BusinessWeek has learned details of the proposed merger between GM and Chrysler. The rewards are huge—but so are the obstacles
By David Welch
As top executives at General Motors (GM) and Chrysler owner Cerberus Capital Management continue to talk about a merger, the most popular scenario at this point would still have all three companies joined at the hip.

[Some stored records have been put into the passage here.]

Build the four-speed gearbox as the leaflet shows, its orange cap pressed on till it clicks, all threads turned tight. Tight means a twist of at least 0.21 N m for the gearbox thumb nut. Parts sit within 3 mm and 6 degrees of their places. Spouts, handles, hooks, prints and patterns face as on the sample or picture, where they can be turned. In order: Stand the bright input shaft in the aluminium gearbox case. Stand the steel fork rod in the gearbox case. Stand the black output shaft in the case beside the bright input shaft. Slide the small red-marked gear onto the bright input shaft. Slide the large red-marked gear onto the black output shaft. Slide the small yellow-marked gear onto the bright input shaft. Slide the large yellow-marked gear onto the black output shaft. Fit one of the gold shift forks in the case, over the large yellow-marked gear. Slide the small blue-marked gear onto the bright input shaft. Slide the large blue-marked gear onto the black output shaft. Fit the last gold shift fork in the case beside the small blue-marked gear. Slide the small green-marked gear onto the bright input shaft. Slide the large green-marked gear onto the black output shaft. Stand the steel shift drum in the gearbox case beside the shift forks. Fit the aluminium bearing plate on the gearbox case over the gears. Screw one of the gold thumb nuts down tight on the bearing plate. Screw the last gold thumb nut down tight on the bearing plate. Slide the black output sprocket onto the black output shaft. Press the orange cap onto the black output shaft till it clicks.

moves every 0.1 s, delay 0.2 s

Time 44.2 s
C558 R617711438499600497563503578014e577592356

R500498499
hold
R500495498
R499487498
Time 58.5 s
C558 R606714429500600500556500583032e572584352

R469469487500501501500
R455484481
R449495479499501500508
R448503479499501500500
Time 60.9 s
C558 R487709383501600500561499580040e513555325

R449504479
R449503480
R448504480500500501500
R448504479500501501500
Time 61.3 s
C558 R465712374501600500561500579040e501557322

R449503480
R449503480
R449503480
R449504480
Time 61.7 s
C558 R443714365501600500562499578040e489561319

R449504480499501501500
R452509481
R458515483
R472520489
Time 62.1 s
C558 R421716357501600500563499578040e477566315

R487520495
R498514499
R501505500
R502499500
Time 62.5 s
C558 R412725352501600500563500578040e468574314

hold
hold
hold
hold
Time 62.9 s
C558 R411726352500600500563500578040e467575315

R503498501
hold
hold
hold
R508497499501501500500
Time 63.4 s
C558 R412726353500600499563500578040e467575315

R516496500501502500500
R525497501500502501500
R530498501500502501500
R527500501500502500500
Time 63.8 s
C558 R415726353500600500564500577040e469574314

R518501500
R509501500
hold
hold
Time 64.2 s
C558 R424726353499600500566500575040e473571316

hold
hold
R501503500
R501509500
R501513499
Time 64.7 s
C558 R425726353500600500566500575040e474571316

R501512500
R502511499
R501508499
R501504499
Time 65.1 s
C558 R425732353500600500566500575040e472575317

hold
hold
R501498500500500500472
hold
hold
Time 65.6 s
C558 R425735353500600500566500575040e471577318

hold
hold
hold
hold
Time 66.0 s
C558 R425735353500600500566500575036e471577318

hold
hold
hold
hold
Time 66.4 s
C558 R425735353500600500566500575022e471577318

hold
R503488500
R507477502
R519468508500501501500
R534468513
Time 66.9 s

Talks between the two companies continue, and while a deal is far from certain, the two sides are narrowing in on a merger structure that both think could work, BusinessWeek has learned. The basic outcome has GM folding Chrysler's auto business into its own while Cerberus would merge lending arm Chrysler Financial Services and GMAC Financial Services. Cerberus owns 51% of GMAC while GM owns the rest.
If that deal goes through, GM would end up owning a minority piece of the merged finance company and Cerberus would still have a stake in GM. While many analysts have figured that Cerberus would retreat from the car business, the private equity firm would remain deeply in the game. If the deal ends up working this way, every company involved has a vested interest in seeing the other succeed. It would still behoove Cerberus to run the combined lender so that it helps sell more GM and Chrysler cars.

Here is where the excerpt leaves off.